Blog

Introduction

Kiba is a beginner-level challenge from TryHackMe. The point of this challenge is to “Identify the critical security flaw in the data visualization dashboard, that allows execute remote code execution.” By identifying the vulnerable service, and their public CVE’s, we can find an exploit that will give us a foothold onto the server and abuse Linux capabilities to escalate privileges to root.

Information Gathering

The first question of this challenge: What is the vulnerability that is specific to programming languages with prototype-based inheritance? I did not know the answer, but I did know where to find it. After a quick Google search, we got the answer. It is Prototype pollution.

To start this challenge, we will use Nmap to scan the server for its open ports.
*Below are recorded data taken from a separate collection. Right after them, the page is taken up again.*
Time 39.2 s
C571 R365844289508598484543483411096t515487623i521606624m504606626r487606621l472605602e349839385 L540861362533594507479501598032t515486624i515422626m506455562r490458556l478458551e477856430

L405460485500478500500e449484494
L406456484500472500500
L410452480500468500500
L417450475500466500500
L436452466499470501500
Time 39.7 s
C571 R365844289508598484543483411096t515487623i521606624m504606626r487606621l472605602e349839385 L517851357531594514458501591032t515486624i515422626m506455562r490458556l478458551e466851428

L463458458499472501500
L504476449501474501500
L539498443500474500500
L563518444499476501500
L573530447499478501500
On Port 5601, we can see that an application named Kibana is running on the server. Kibana provides “search and data visualization capabilities for data indexed in Elasticsearch… It also acts as the user interface for monitoring, managing, and securing an Elastic Stack cluster“.

The answer to the second question can be found hidden within the website’s source code. The version of Kibana they are running is version number 6.5.4.
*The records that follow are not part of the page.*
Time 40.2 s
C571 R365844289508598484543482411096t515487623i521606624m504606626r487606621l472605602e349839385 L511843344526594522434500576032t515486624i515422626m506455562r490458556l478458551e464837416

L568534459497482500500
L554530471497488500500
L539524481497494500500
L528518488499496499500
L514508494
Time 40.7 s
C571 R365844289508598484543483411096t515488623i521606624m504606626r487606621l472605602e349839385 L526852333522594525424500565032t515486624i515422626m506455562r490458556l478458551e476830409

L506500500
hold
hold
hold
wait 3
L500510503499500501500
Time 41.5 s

Now that we know the server is running Kibana version 6.5.4 it’s time to do some research and find if there are any public CVEs related to it.

Published on several large cybersecurity blogs, CVE-2019-7609 is a vulnerability that allows for remote code to be executed on servers running Kibana version 6.5.4. Luckily, one of the articles that posted about it links to a GitHub repository containing an exploit script.

Exploitation

All I had to do was download the GitHub repository, set up a netcat listener on port 4444, and run the script.

Post Exploitation

Finding the user.txt flag was trivial, all I had to do was change my directory to /home/Kiba and use the command cat user.txt.

Questions 5 and 6 give us a direction we can take to gain root privileges. Question 5 does not need to be answered, but it should be noted. Question 6: How would you recursively list all of these capabilities? The getcap -r / command will recursively examine file capabilities within the directory.

When running this command in the Kiba home directory, we can see that python3 = cap_setuid+ep. This means that I manipulate my user identifier to any number used to identify the user to the system and to determine which system resources I have access to.

This snippet from GTFObins allows me to use python to escalate my privileges to root by setting my uid to 0.

Now that we have rooted the box, we can change to the root directory and read the root.txt flag.

Conclusion

In conclusion, this was a really fun and straightforward challenge to complete. The questions were able to guide me in the right direction without giving too much away. Through this, I learned about Linux capabilities and how to exploit its privileges.